Let’s try to solve a problem of a simple PLL circuit

First, let's solve a simple PLL problem. For reference, this problem is the same as the one given on the national examination test for the Japanese first-class amateur radio license.

【Problem】
In the frequency synthesizer oscillator shown in Figure 1 below, there is a PLL circuit with the following conditions. Find the output frequency fo when the frequency division ratio (N) of the programmable divider is 100. However, it is assumed that the output frequency of the reference oscillator is 10 MHz, the frequency division ratio of the fixed divider is 25, and the PLL is locked.

Figure 1. PLL Block Diagram

Background of PLL

Before explaining the principle of PLL, I will briefly explain first a transceiver using a crystal unit, and then second give an overview of PLL. After that, I will explain each block.

(1) A transceiver using a crystal unit
Figure 2 shows Icom's IC-212, 144 MHz 15-channel FM portable transceiver released in 1976.

Figure 2. IC-212 144 MHz 15-Channel FM portable transceiver

When you open the case, you can see the sockets that hold crystals for one of the 15 channels surrounded by the yellow dotted lines, in Figure 2 (b). Figure 2 (c) is an enlarged view of it. Each of the 15 channels requires a separate crystal for transmission and reception, and if you install 15 channels, you will need 30 crystals.

Figure 3. Block diagram of a 6-channel FM transceiver

X1 to X6 in Figure 3 are crystal units. Now, when you buy a transceiver, you can transmit and receive on any frequency in the band by turning the channel switch. When the above IC-212 was released, it was necessary to insert one pair of crystal units of the desired frequency into the radio to transmit and receive on the channels.

For example, in the 2-meter band, there are 50 channels with 20 kHz spacing for the FM mode from 145.00 MHz to 145.98 MHz in Japan. If you want to operate on all the channels, you would 100 crystals, 50 for transmit and 50 for receive. Since the crystal unit also has a physical size, if you try to insert all 100 crystal units into the radio would require a large physical space. In that case, the radio will become very large. Inevitably, the question is whether to choose the size or the number of channels.

(2) Is VFO useless?
You can make an oscillation circuit called a VFO (Variable Frequency Oscillator) with a coil (L) and a capacitor (C) without using crystal units. The VFO can replace the crystal units and produce a signal with a continuously adjustable frequency. So, if you use the signal from a VFO in the local oscillator circuit, you can transmit and receive on any frequency.

However, since the circuit is an oscillator composed of L and C, it is greatly affected by external vibration, ambient temperature, and humidity, and it is quite difficult to maintain frequency stability in a communication device. The crystal unit also causes frequency fluctuations due to external factors, but the frequency stability is outstanding compared to the frequency fluctuations of VFOs.
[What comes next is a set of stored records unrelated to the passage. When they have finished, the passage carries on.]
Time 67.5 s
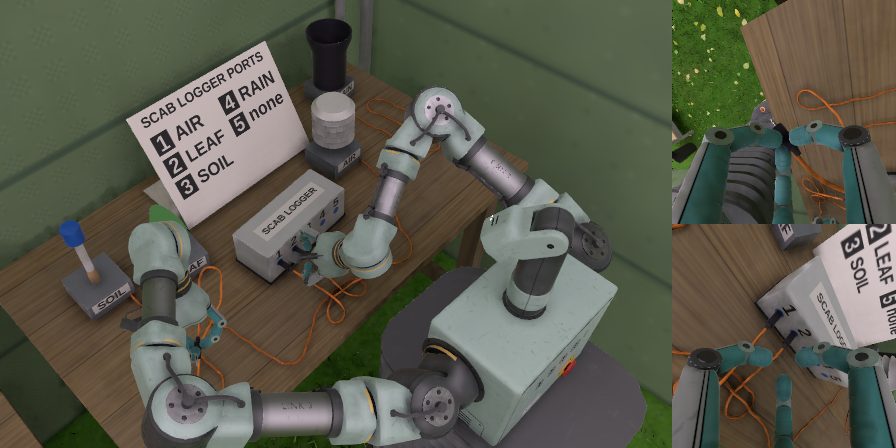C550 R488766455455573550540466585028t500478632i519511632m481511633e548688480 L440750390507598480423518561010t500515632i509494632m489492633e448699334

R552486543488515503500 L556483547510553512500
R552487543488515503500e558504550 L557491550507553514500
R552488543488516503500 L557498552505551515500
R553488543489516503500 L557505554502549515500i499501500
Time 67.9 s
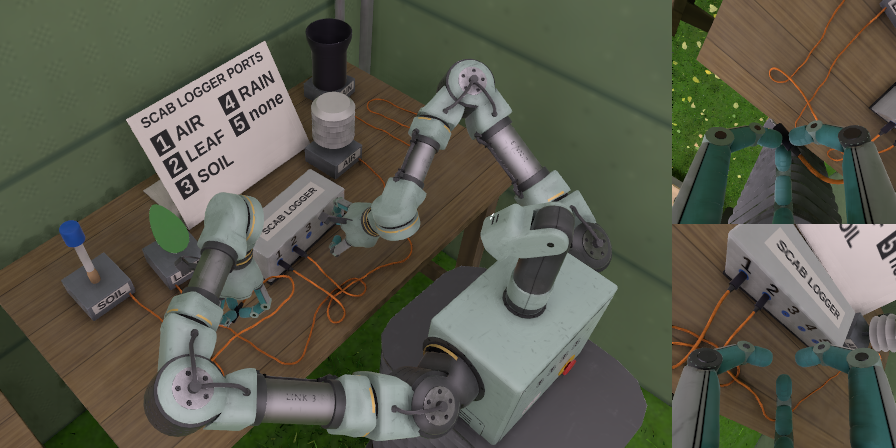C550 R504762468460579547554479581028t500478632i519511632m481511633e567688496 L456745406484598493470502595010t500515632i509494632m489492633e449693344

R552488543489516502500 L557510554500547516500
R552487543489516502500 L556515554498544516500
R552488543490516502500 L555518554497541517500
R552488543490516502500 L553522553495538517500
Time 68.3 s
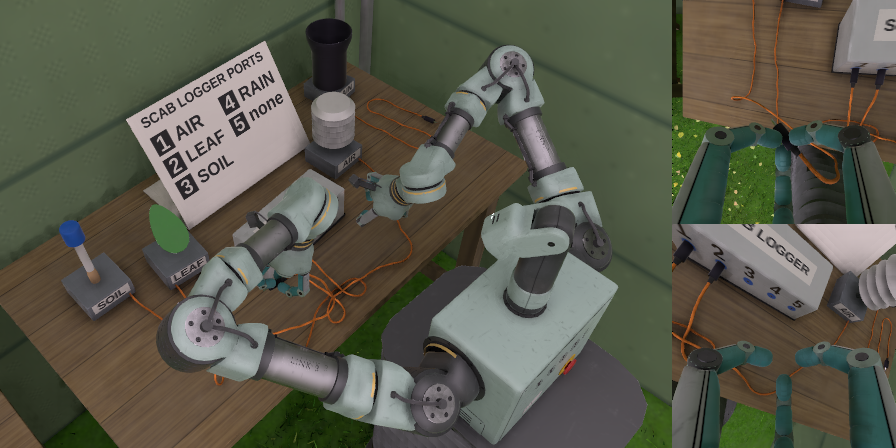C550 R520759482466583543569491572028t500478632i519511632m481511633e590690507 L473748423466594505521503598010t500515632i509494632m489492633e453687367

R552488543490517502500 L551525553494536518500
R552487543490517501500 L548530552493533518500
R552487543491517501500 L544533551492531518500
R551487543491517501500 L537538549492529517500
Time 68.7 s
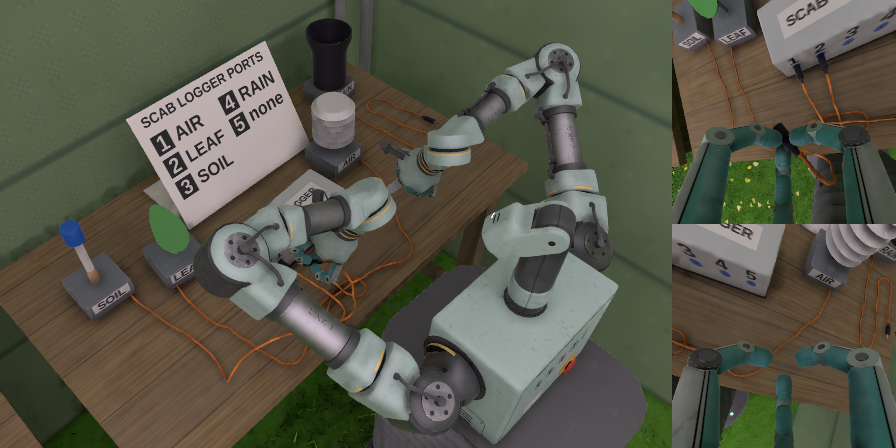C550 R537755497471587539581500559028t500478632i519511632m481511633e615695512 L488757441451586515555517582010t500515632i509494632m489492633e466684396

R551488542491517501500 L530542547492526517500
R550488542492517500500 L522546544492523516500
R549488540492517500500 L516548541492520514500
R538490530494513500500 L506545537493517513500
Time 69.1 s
It was stated in a book about the theory of PLL, that PLL was already used for frequency control in generators at the beginning of the 20th century. PLL began to be used in the field of communications equipment after radio broadcasting began in the 1920s. I think that it the cost and space required to build circuits using vacuum tubes was too much at that time to introduce it to consumer equipment.

A PLL does not use special parts like a VFO. The only special thing is how to control the stability of the frequency. The VFO compensated for temperature changes by using a component that cancels the temperature change and stabilized the frequency. In a PLL, the frequency is stabilized by a circuit that is always electrically automatically controlled to match the stability of the crystal unit.

Overview of the PLL

(1) Block diagram of PLL circuit
The PLL is a kind of feedback circuit. As shown in Figure 4, the basic circuits of the PLL consist of a Reference Frequency Oscillator, a Fixed Divider, a Phase Detector, a Low Pass Filter (LPF), a VCO (Voltage Controlled Oscillator) and a Programmable Divider.

You can use the signal oscillated by an oscillator consisting of L and C circuits, such as a local oscillation signal in a radio, but the frequency stability is very poor and stable communication cannot be made.

Figure 4. Principle diagram of PLL used for communication equipment

That is where the PLL shown in Figure 4 comes into play. The phase detector compares the two signals, signal (fr) oscillated by the reference frequency oscillator and signal (fo) oscillated by the VCO. The oscillation frequency of the VCO is controlled and stabilized by using the output voltage according to the phase difference between these two signals. For example, if the output voltage of the phase detector is high, the oscillation frequency is lowered, and vice versa. The control method will be explained in a little more detail in the VCO described later.

(2) Fixed frequency divider (1/M)
This is a circuit that reduces the input frequency to a fraction of an integer. In most cases, a dedicated IC for frequency division is used. In the problem shown at the beginning, M=25. In other words, it is a circuit that outputs the input 10 MHz signal to 1/25, that is, 400 kHz.

(3) Programmable divider (1/N)
This is also known as a programmable divider. Any division ratio can be set with external terminals. In combination with the CPU, turning the dial of the radio changes the frequency division ratio, and the frequency of the signal output from the programmable frequency divider (1/N) can be changed.

(4) Phase Detector
The phase detector compares the phases of two signals and responds to the phase difference. In other words, phase comparison means frequency comparison. One signal (fr) input to the phase comparator has outstanding stability because it is originally an oscillation of a crystal unit. If the signal (fo) of another VCO exactly matches that frequency, the two sine waves in Figure 5 will overlap and there will be no phase difference. In other words, the two frequencies match.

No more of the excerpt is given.